O BLOG DO PAUTAR apresenta, todas as quartas-feiras, textos de escritores maranhenses – projeto LITERATURA MARANHENSE. Essa iniciativa tem como objetivo despertar o interesse pela leitura e, ao mesmo tempo, mostrar a produção literária de nosso Estado. Aproveite... Boa leitura!

(Prefácio ao livro “Sinergia”, de Tasso Assunção)

Tantas são as palavras e abordagens sobre esta obra, que dela me restou a mim apenas sua sobra. Entenda-se por sobra aquele material que não foi ou não pôde ser avaliado, para se determinar algum aspecto – no caso, o processo de criação literária (“writing process”) nos poemas de “Simbiose”, obra de Paulo de Tasso Oliveira Assunção.

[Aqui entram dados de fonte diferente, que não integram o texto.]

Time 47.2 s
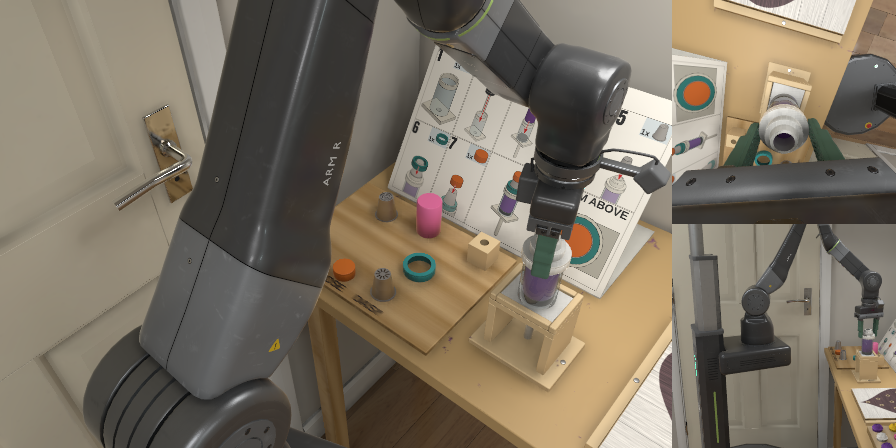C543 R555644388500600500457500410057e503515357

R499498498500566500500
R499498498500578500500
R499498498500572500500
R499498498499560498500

“Simbiose” é, na verdade, uma espécie de terceira edição de “Desconexos”, livro lançado em 1986 e com segunda edição em 1998, esta feita quase artesanalmente em computador e de circulação muito restrita, com exemplares personalizados distribuídos, via de regra, para amigos. Para não avolumar ainda mais as anotações, incorremos no acinte de desconsiderar a obra de 1998, atendo-nos à primeira edição e aos textos de 2004.

Tasso Assunção é pessoa exteriormente contida e poeta intrinsecamente incontido. É ele portador daquela “mão que pensa e sente”1, “mão inquieta e incontentável”2, permanentemente insatisfeito com o resultado final (!) do seu próprio texto.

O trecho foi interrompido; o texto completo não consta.